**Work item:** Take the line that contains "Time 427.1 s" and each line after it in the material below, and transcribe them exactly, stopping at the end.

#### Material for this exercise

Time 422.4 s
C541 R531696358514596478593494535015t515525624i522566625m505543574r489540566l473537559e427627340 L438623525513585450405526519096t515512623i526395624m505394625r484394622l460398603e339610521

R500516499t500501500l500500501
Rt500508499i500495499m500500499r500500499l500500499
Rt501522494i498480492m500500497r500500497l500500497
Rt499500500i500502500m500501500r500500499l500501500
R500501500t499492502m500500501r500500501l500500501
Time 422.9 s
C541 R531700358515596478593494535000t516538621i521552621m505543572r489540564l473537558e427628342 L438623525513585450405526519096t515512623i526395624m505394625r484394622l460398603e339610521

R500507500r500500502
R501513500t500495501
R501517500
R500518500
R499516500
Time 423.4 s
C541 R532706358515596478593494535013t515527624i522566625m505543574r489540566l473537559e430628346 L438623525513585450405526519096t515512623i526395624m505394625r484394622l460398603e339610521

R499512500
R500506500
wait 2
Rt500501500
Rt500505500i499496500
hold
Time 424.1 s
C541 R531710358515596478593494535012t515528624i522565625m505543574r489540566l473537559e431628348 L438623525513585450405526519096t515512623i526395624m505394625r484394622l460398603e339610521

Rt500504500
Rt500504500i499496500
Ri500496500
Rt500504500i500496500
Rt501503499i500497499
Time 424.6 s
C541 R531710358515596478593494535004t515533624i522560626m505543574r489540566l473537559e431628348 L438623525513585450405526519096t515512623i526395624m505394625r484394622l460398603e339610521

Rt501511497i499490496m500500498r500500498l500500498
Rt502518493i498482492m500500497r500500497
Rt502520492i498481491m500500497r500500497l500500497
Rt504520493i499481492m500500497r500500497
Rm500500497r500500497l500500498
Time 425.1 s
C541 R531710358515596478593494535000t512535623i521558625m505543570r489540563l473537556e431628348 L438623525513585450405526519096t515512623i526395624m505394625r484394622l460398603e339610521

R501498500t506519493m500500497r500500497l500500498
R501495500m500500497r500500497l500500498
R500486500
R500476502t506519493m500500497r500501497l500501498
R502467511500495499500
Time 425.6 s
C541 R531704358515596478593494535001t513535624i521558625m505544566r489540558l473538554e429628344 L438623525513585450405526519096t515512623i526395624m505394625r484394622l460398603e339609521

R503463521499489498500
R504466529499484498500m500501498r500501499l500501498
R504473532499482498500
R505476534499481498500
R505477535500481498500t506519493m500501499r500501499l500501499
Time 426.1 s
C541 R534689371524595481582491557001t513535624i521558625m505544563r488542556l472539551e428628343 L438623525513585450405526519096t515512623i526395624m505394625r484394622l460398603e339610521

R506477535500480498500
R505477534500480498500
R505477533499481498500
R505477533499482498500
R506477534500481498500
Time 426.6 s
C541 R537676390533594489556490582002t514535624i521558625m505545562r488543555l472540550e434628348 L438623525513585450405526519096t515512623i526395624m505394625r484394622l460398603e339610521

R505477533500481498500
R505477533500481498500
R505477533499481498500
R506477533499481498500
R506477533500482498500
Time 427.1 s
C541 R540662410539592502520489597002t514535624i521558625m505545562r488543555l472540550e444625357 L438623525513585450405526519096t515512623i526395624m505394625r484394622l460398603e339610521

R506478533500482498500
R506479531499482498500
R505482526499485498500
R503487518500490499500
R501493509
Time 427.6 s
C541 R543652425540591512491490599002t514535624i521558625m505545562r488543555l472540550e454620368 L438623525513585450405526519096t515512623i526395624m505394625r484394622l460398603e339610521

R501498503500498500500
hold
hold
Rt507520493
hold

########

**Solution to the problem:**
Time 427.1 s
C541 R540662410539592502520489597002t514535624i521558625m505545562r488543555l472540550e444625357 L438623525513585450405526519096t515512623i526395624m505394625r484394622l460398603e339610521

R506478533500482498500
R506479531499482498500
R505482526499485498500
R503487518500490499500
R501493509
Time 427.6 s
C541 R543652425540591512491490599002t514535624i521558625m505545562r488543555l472540550e454620368 L438623525513585450405526519096t515512623i526395624m505394625r484394622l460398603e339610521

R501498503500498500500
hold
hold
Rt507520493
hold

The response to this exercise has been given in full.